The universe around us is not what it appears to be. The stars make up less than 1 percent of its mass; all the loose gas and other forms of ordinary matter, less than 5 percent. The motions of this visible material reveal that it is mere flotsam on an unseen sea of unknown material.
We know little about that sea. The terms we use to describe its components, “dark matter” and “dark energy,” serve mainly as expressions of our ignorance.
David Cline, professor of Physics and Astrophysics at UCLA
A Bracing Look at the Unseen Universe
Back in the 1920s, Edwin Hubble laid the groundwork for an expanding universe. Hubble used the period/luminosity relation in Cepheid variables (this was Henrietta Swan Leavitt’s work) to find the distances to nearby galaxies. He took the redshift for those galaxies as equivalent to their velocities.

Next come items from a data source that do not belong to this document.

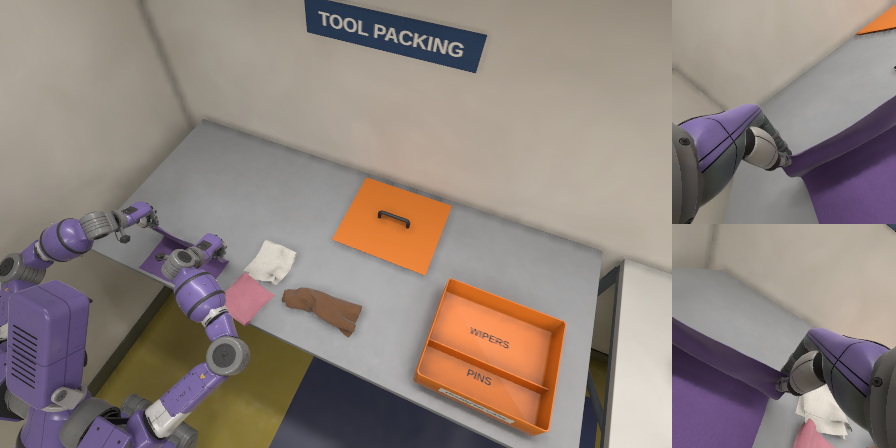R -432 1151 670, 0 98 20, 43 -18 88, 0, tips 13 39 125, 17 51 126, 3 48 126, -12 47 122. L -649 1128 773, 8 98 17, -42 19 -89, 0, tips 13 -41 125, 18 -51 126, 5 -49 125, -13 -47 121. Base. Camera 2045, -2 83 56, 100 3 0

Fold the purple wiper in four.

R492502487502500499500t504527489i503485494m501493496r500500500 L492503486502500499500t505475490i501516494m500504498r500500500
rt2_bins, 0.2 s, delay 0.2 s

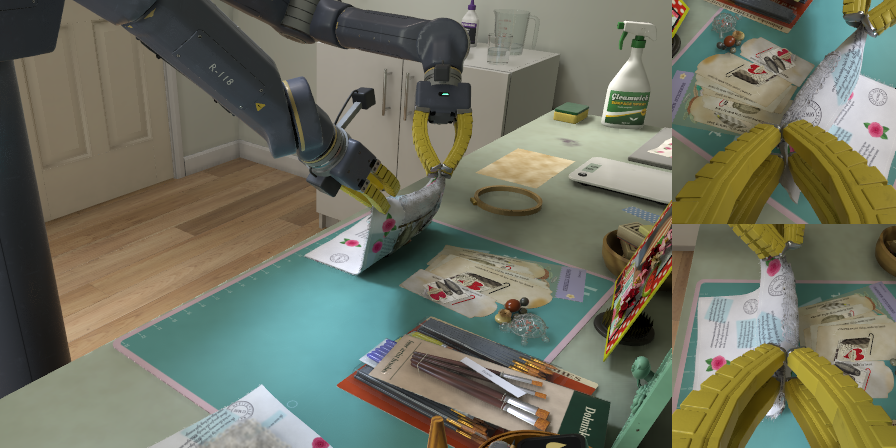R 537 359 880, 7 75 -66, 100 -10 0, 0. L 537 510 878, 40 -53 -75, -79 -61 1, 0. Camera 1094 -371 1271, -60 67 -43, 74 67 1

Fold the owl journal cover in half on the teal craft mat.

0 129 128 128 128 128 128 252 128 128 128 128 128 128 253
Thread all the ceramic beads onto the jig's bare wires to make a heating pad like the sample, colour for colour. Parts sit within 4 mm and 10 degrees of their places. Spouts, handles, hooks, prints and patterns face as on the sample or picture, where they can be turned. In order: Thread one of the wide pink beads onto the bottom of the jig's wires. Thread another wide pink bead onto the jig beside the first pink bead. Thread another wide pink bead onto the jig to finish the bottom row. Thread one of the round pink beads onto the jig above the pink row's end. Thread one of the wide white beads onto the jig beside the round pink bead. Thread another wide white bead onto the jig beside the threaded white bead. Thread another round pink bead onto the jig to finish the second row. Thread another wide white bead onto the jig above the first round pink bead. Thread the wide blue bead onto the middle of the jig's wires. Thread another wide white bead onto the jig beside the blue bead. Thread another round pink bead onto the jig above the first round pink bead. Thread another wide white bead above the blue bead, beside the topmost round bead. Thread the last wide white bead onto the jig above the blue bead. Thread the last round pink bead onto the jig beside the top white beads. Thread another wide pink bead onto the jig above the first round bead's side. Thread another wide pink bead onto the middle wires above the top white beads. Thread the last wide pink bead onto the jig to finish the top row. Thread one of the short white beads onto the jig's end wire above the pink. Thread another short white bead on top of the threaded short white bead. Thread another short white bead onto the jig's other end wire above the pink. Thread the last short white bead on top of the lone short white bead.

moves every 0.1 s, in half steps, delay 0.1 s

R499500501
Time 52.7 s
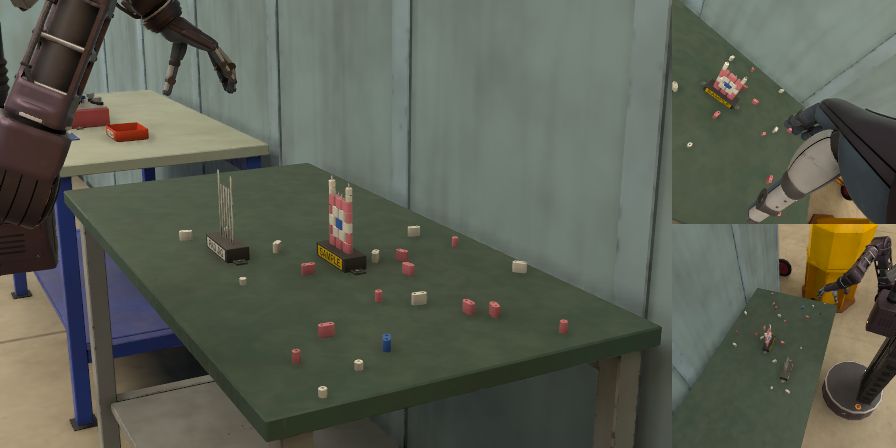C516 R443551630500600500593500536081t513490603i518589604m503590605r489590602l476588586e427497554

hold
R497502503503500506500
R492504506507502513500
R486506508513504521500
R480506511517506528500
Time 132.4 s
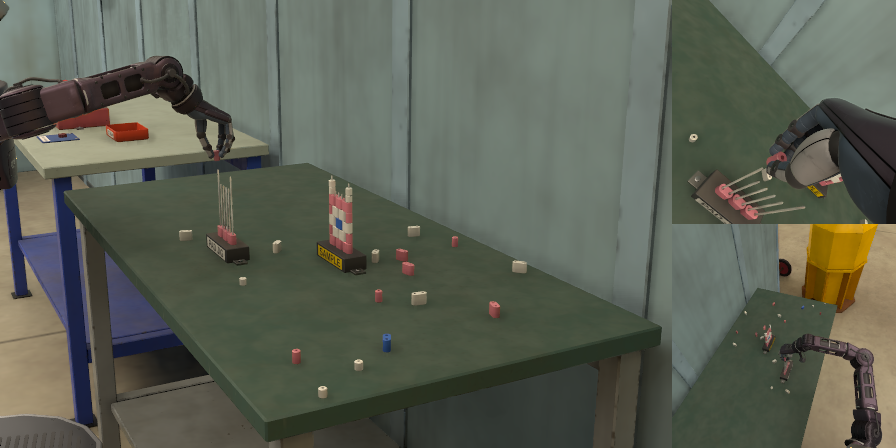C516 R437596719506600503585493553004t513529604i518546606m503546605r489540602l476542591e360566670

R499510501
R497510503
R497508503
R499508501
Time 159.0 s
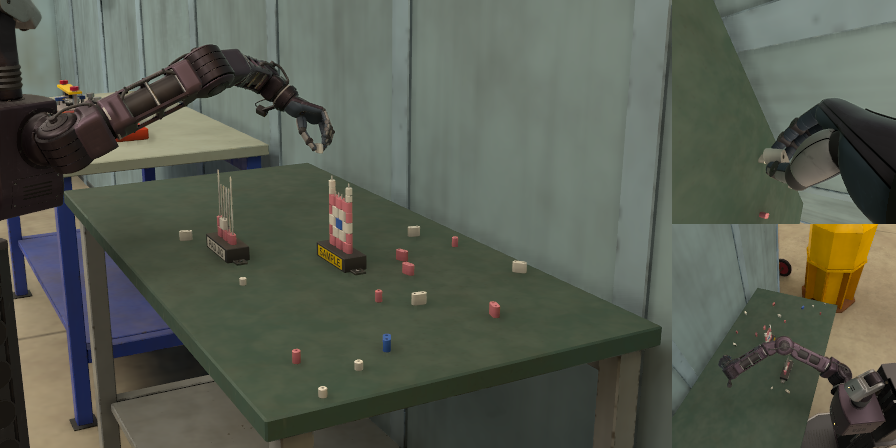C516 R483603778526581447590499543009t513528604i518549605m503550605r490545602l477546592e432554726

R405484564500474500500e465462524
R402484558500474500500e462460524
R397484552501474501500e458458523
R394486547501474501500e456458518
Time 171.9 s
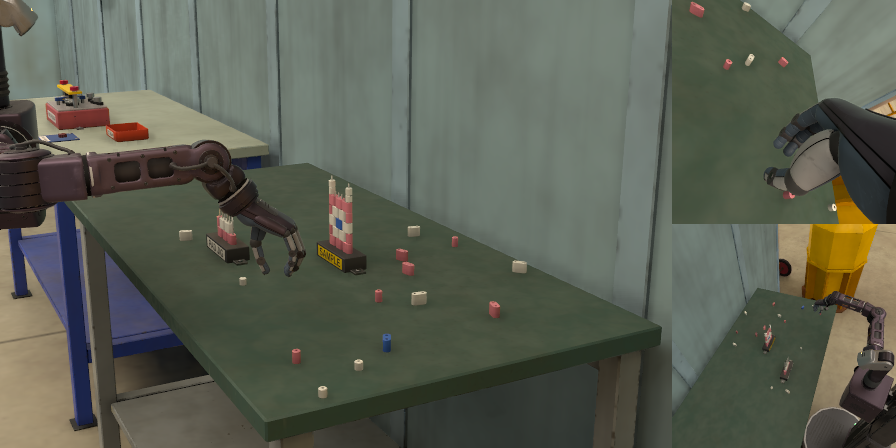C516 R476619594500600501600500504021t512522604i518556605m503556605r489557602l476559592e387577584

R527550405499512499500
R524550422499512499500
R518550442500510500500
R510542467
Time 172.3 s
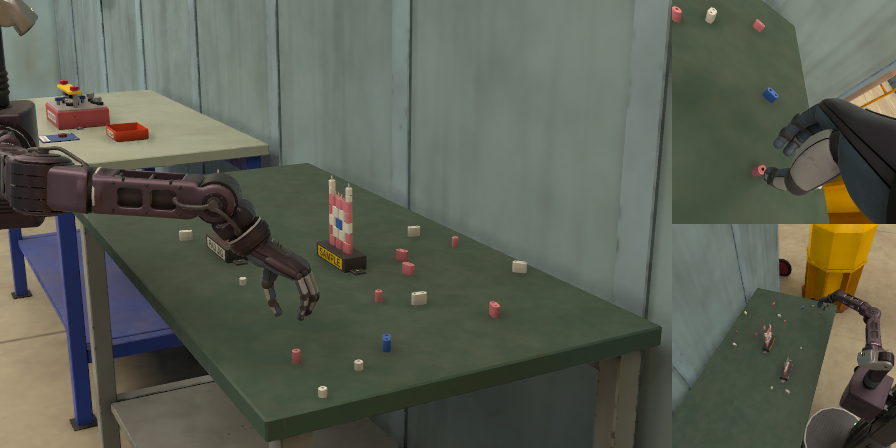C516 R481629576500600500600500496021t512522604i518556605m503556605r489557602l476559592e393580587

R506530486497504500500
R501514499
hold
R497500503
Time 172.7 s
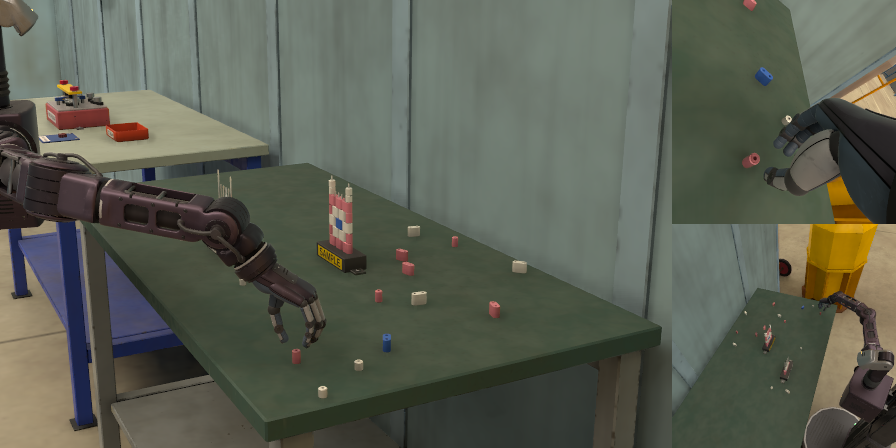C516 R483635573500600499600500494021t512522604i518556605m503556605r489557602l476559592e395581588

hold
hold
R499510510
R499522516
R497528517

Panek explains how he graphed the distances he found against the galactic velocities, concluding they were directly proportional to each other. The relation seemed straightforward: The greater the distance, the greater the velocity. That was a relationship, one-to-one, that you could plot on a graph as a straight line on a 45-degree angle. Assume a constant rate of expansion and the straight line would continue no matter how far you looked.
But of course we also know that the universe is full of matter, and that matter attracts other matter by virtue of gravity. So it’s perfectly understandable to think that the expansion of the universe should be slowing, and the question becomes, what is the density of matter, and can we, by showing how fast the expansion is slowing, see what lies ahead for the cosmos? Can we push that straight line graph until it bends by using distant supernovae as our standard candles?
These are sound questions, but the scientists studying them had no reason to believe that by 1998, they would have changed our view of the cosmos. It was a breakthrough the likes of which astronomy has rarely seen, with two teams of passionate, committed scientists — working with their own agendas, each battling feverishly to get their work out ahead of the other guys — coming to the same startling conclusion. The straight line on the graph was bending the wrong way, and that meant the expansion wasn’t slowing. Type 1a supernovae at great distances were dimmer than they ought to be at their particular redshift, and thus further away than our theories said. The expansion of the universe was, in fact, speeding up.
And what do you do when you run into a result like that? Panek excels in following up the question, and if you ever wanted to see science at the level of everyday head-banging research, theories butting against each other, observations failing at critical, hair-pulling moments only to be replaced by serendipitous discoveries, this is the book for you. It says something that two combative teams working with mostly independent data sets and relying on different methods of analysis arrived at a conclusion that neither team had expected. Yet this is precisely what the High-z Supernova team and the Supernova Cosmology Project proceeded to do in 1998.
The Dark Energy Follow-Up
Re dark energy, the answer to the question of what to do next is, you set out to prove the effect doesn’t exist. Two possibilities immediately surfaced, the first being a new kind of dust. Astronomers already know how to correct for the dust within galaxies that makes light from them redder, but perhaps there was a different kind of dust — call it ‘gray dust,’ even if no one has a clue what it is — and posit that it exists between the galaxies. Or consider another possibility: Maybe Type 1a supernovae in the early universe were intrinsically fainter. Perhaps the supernova process was slightly different then, creating astronomical events that make us think they were more distant, when we are actually looking at a slightly different kind of object.